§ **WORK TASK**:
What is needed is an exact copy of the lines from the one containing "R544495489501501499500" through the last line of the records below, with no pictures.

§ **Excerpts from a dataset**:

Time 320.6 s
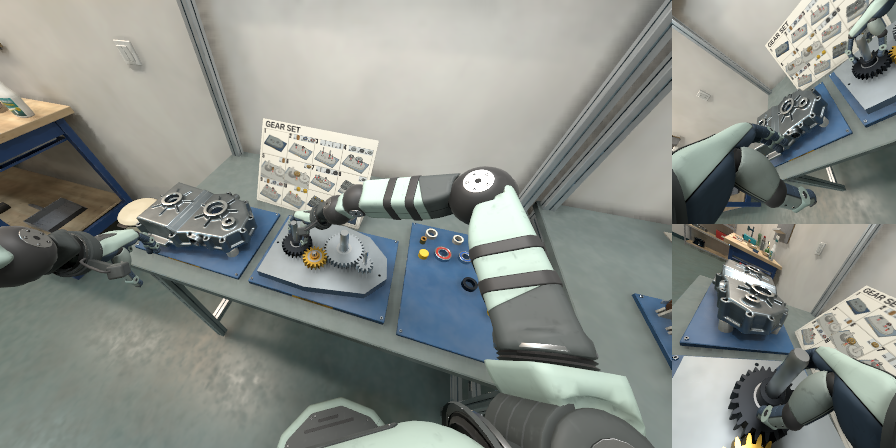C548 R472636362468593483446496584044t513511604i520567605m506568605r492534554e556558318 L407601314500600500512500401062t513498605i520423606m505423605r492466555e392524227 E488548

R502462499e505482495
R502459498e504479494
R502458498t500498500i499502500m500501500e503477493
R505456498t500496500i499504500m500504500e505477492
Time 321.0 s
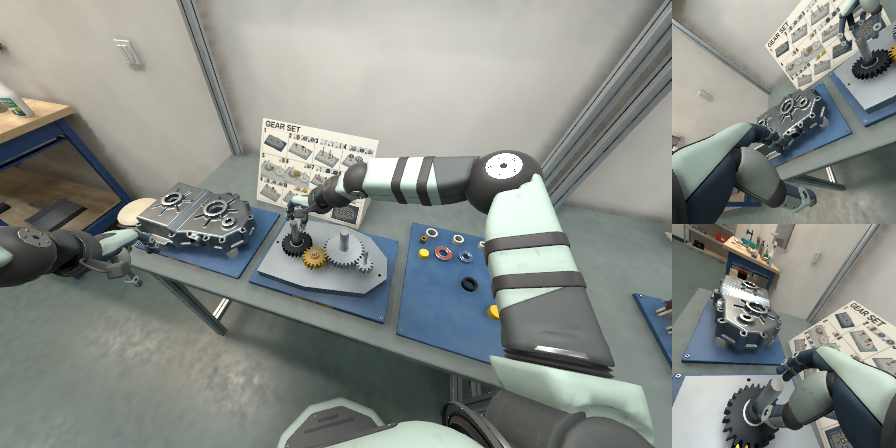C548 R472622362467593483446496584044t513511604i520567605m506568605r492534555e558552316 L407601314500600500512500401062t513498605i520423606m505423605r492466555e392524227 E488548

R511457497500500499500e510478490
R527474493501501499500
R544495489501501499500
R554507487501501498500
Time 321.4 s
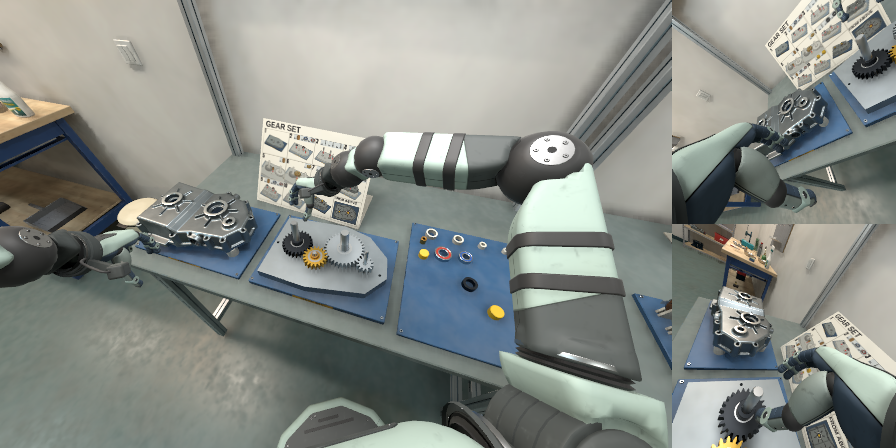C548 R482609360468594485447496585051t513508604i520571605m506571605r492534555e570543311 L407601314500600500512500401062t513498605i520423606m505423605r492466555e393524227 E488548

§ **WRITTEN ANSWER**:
R544495489501501499500
R554507487501501498500
Time 321.4 s
C548 R482609360468594485447496585051t513508604i520571605m506571605r492534555e570543311 L407601314500600500512500401062t513498605i520423606m505423605r492466555e393524227 E488548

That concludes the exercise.